Two lamps, one rated $100W$ at $220V$, and the other $60W$ at $220V$, are connected in parallel to electric mains supply. What current is drawn from the line if the supply voltage is $220V$?

Answer 1

We will use the concept of equivalent resistance in a parallel combination of resistors. We can then use the formula for power for parallel circuits. Finally, we will substitute the values of the corresponding values of the parameters in the formula and evaluate the value of the drawn current.

Formulae Used:
$P = \dfrac{{{V^2}}}{R}$
Where, $P$ is the power of the appliance, $V$ is the potential difference across the circuit and $R$ is the resistance of the appliance.
$I = \dfrac{V}{R}$
Where $I$ is the current through the appliance.
${R_{eq}} = \dfrac{{{R_1}{R_2}}}{{{R_1} + {R_2}}}$

Complete step by step answer:
We are given some values. We will firstly note down the values with respect to the corresponding parameters.
Given, Power of the first bulb, ${P_1} = 100W$
Voltage rating of the first bulb, ${V_1} = 220V$
Power of the second bulb, ${P_2} = {\text{ 6}}0W$
Voltage rating of the second bulb, ${V_2} = 220V$
Supply Voltage, ${V_o} = 220V$
Now, we know that the power of an appliance can be written as
${P_1} = \dfrac{{{V_1}^2}}{{{R_1}}}$
Putting in the values, we get
$100 = \dfrac{{{{\left( {220} \right)}^2}}}{{{R_1}}}$
Further, we get
${R_1} = \dfrac{{{{\left( {220} \right)}^2}}}{{100}}$
Calculating further, we get
${R_1} = \dfrac{{4840}}{{10}}$
Thus, resistance of the first bulb is
${R_1} = \dfrac{{4840}}{{10}}$

Again, we use the formula of power for the second bulb
${P_2} = \dfrac{{{V_2}^2}}{{{R_2}}}$
Putting in the values, we get
$60 = \dfrac{{{{\left( {220} \right)}^2}}}{{{R_2}}}$
Further, we get
${R_2} = \dfrac{{48400}}{{60}}$
Thus, we get
${R_2} = \dfrac{{4840}}{6}$
Thus, resistance of the first bulb is
${R_2} = \dfrac{{4840}}{6}$
Now according to the question, the bulbs are connected in parallel with each other. Thus, the equivalent resistance of the two bulbs can be calculated using the formula
${R_{eq}} = \dfrac{{{R_1}{R_2}}}{{{R_1} + {R_2}}}$
Substituting in the values, we get
${R_{eq}} = \dfrac{{\dfrac{{4840}}{{10}} \times \dfrac{{4840}}{6}}}{{\dfrac{{4840}}{{10}} + \dfrac{{4840}}{6}}}$

Further, we get
${R_{eq}} = \dfrac{{\dfrac{{{{\left( {4840} \right)}^2}}}{{60}}}}{{\dfrac{{16 \times 4840}}{{60}}}}$
After further calculations, we get
${R_{eq}}{\text{ = }}\dfrac{{4840}}{{16}}$
Thus, ${R_{eq}} = 302.5\Omega$
Now, we know that the supply voltage, ${V_o} = 220V$
Then, we can evaluate the total drawn current from the line is
$I = \dfrac{{{V_o}}}{{{R_{eq}}}}$
Putting in the values, we get
$I = \dfrac{{220}}{{302.5}}$
Finally, we get
$\therefore I = 0.73A$

Hence, $0.73A$ current is drawn from the supply line.

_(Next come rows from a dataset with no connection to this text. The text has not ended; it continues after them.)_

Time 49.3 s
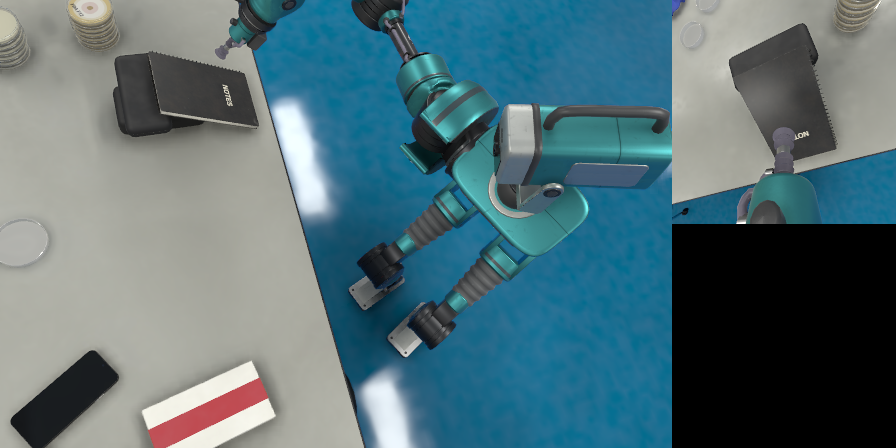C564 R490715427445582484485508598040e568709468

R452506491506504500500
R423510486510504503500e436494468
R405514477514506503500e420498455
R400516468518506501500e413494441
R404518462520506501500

Note: Students should be very careful while evaluating the equivalent resistance. Precisely speaking, they have to be very clever while selecting the value of the parameters as sometimes selecting the values in fraction helps to reduce the chances of falling into the trap of clumsy calculations.